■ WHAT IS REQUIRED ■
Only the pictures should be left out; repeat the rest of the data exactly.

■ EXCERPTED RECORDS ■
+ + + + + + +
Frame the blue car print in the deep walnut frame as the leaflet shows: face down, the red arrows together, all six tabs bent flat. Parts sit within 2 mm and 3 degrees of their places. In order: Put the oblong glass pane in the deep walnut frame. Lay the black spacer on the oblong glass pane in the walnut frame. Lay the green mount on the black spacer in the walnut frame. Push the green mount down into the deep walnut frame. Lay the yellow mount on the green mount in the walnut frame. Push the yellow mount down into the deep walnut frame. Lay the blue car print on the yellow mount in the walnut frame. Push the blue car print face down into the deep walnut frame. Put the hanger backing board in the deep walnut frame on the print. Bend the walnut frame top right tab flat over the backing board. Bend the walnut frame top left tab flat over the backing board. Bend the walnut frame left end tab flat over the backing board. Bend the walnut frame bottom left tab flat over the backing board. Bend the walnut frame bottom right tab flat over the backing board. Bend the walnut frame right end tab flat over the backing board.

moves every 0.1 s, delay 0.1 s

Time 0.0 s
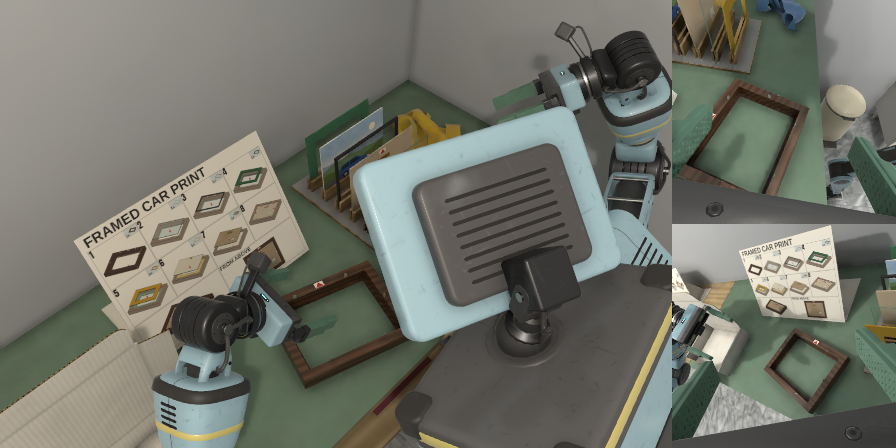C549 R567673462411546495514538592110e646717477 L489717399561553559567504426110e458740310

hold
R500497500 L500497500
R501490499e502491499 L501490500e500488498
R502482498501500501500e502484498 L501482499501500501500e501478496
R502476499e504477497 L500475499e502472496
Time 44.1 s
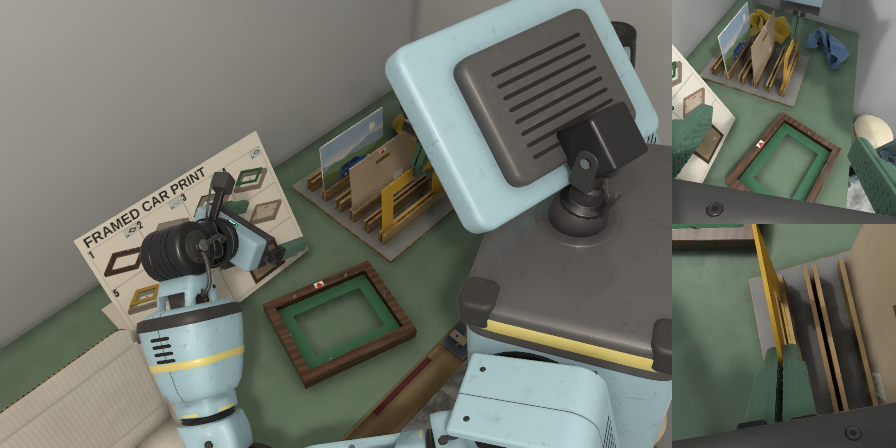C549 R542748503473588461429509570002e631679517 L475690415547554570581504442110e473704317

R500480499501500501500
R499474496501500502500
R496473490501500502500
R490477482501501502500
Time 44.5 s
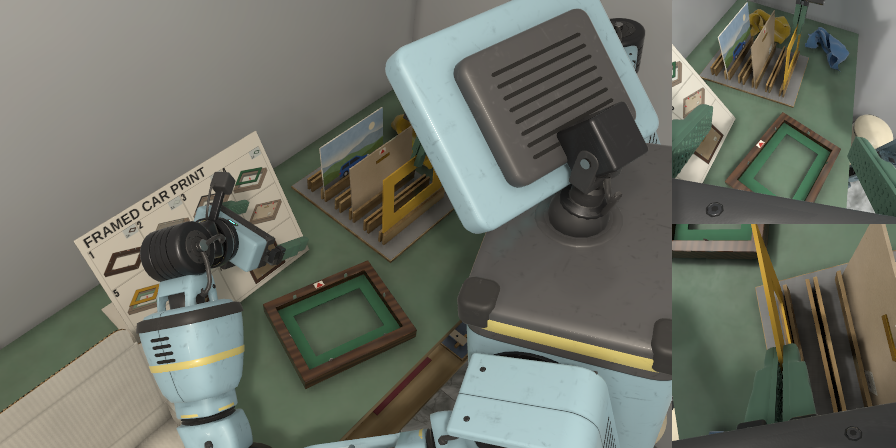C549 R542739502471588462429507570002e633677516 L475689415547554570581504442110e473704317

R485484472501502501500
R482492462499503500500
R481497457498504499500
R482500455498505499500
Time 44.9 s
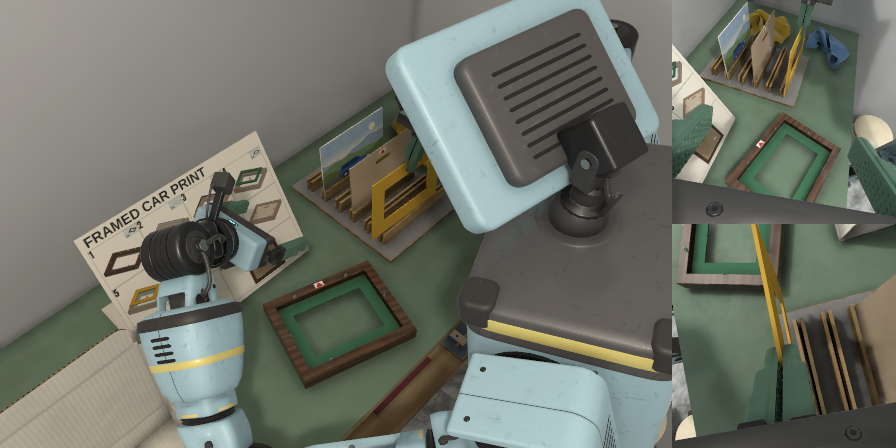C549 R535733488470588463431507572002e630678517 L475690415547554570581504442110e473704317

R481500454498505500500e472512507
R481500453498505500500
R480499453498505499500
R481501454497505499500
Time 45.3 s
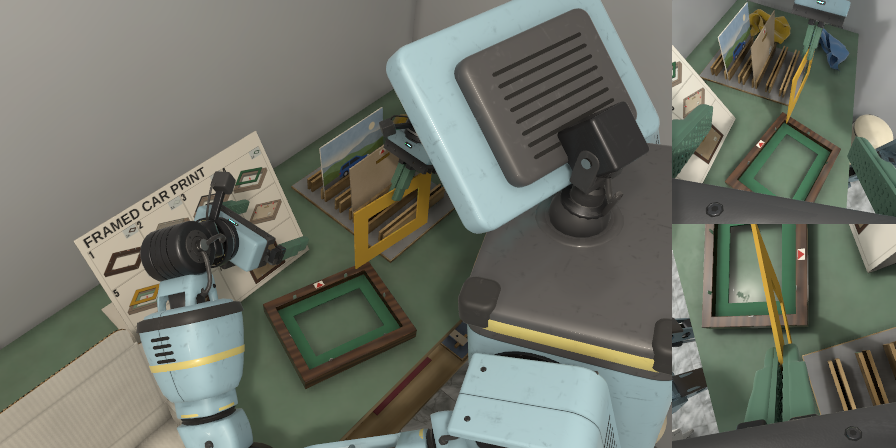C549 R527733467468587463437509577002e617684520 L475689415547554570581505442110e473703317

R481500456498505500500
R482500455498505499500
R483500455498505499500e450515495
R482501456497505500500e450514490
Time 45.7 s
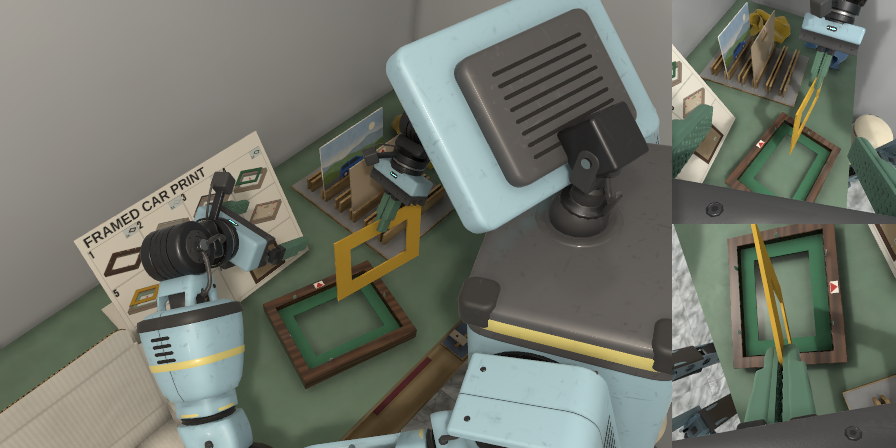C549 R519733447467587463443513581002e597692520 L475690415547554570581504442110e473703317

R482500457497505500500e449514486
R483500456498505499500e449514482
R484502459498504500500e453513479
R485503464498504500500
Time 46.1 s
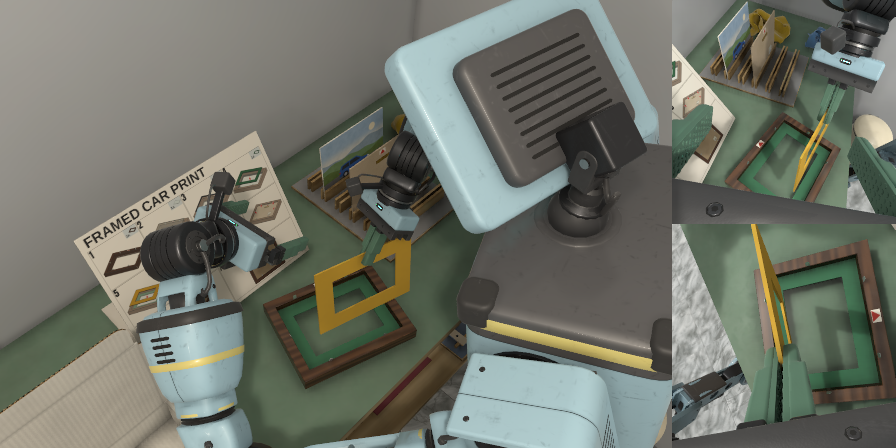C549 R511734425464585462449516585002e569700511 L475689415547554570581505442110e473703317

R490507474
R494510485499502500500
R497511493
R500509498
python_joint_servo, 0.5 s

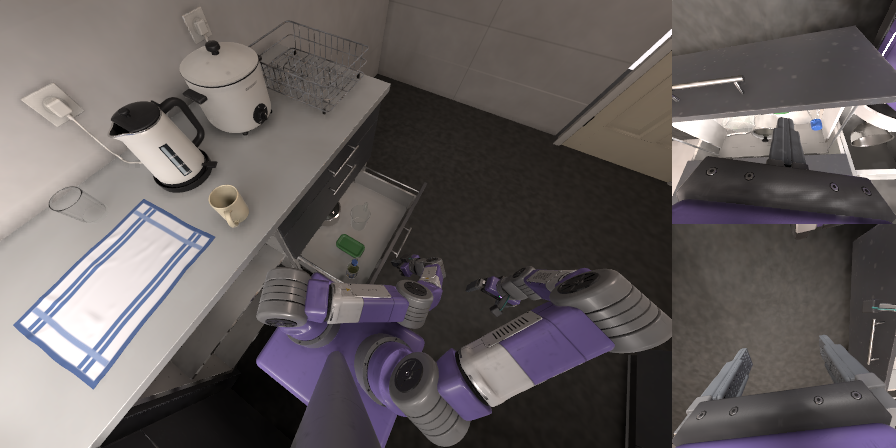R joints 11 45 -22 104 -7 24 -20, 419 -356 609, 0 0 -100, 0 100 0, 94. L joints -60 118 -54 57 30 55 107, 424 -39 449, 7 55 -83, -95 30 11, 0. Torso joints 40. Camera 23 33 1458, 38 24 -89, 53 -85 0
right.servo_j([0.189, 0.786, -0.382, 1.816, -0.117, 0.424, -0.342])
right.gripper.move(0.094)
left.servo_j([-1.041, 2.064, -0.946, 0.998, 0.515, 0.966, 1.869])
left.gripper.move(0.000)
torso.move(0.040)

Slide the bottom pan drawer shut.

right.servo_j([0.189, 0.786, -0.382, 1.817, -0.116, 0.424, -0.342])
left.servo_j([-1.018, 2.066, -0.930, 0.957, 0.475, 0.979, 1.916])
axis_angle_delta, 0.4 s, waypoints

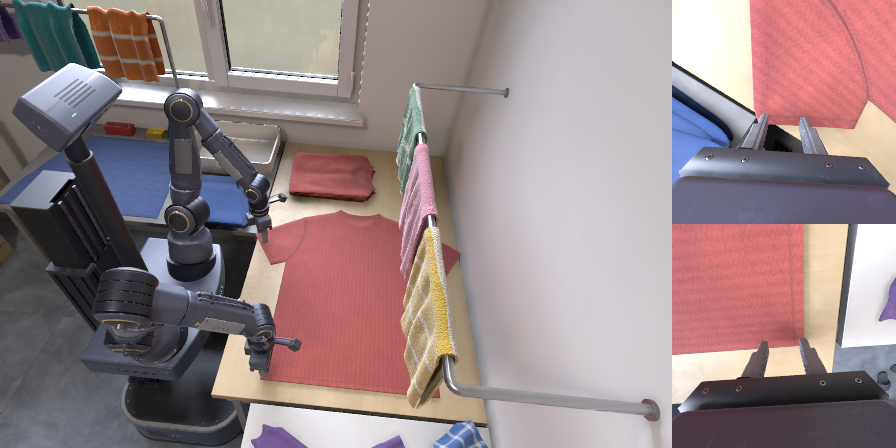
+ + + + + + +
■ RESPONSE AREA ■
Frame the blue car print in the deep walnut frame as the leaflet shows: face down, the red arrows together, all six tabs bent flat. Parts sit within 2 mm and 3 degrees of their places. In order: Put the oblong glass pane in the deep walnut frame. Lay the black spacer on the oblong glass pane in the walnut frame. Lay the green mount on the black spacer in the walnut frame. Push the green mount down into the deep walnut frame. Lay the yellow mount on the green mount in the walnut frame. Push the yellow mount down into the deep walnut frame. Lay the blue car print on the yellow mount in the walnut frame. Push the blue car print face down into the deep walnut frame. Put the hanger backing board in the deep walnut frame on the print. Bend the walnut frame top right tab flat over the backing board. Bend the walnut frame top left tab flat over the backing board. Bend the walnut frame left end tab flat over the backing board. Bend the walnut frame bottom left tab flat over the backing board. Bend the walnut frame bottom right tab flat over the backing board. Bend the walnut frame right end tab flat over the backing board.

moves every 0.1 s, delay 0.1 s

Time 0.0 s
C549 R567673462411546495514538592110e646717477 L489717399561553559567504426110e458740310

hold
R500497500 L500497500
R501490499e502491499 L501490500e500488498
R502482498501500501500e502484498 L501482499501500501500e501478496
R502476499e504477497 L500475499e502472496
Time 44.1 s
C549 R542748503473588461429509570002e631679517 L475690415547554570581504442110e473704317

R500480499501500501500
R499474496501500502500
R496473490501500502500
R490477482501501502500
Time 44.5 s
C549 R542739502471588462429507570002e633677516 L475689415547554570581504442110e473704317

R485484472501502501500
R482492462499503500500
R481497457498504499500
R482500455498505499500
Time 44.9 s
C549 R535733488470588463431507572002e630678517 L475690415547554570581504442110e473704317

R481500454498505500500e472512507
R481500453498505500500
R480499453498505499500
R481501454497505499500
Time 45.3 s
C549 R527733467468587463437509577002e617684520 L475689415547554570581505442110e473703317

R481500456498505500500
R482500455498505499500
R483500455498505499500e450515495
R482501456497505500500e450514490
Time 45.7 s
C549 R519733447467587463443513581002e597692520 L475690415547554570581504442110e473703317

R482500457497505500500e449514486
R483500456498505499500e449514482
R484502459498504500500e453513479
R485503464498504500500
Time 46.1 s
C549 R511734425464585462449516585002e569700511 L475689415547554570581505442110e473703317

R490507474
R494510485499502500500
R497511493
R500509498
python_joint_servo, 0.5 s

R joints 11 45 -22 104 -7 24 -20, 419 -356 609, 0 0 -100, 0 100 0, 94. L joints -60 118 -54 57 30 55 107, 424 -39 449, 7 55 -83, -95 30 11, 0. Torso joints 40. Camera 23 33 1458, 38 24 -89, 53 -85 0
right.servo_j([0.189, 0.786, -0.382, 1.816, -0.117, 0.424, -0.342])
right.gripper.move(0.094)
left.servo_j([-1.041, 2.064, -0.946, 0.998, 0.515, 0.966, 1.869])
left.gripper.move(0.000)
torso.move(0.040)

Slide the bottom pan drawer shut.

right.servo_j([0.189, 0.786, -0.382, 1.817, -0.116, 0.424, -0.342])
left.servo_j([-1.018, 2.066, -0.930, 0.957, 0.475, 0.979, 1.916])
axis_angle_delta, 0.4 s, waypoints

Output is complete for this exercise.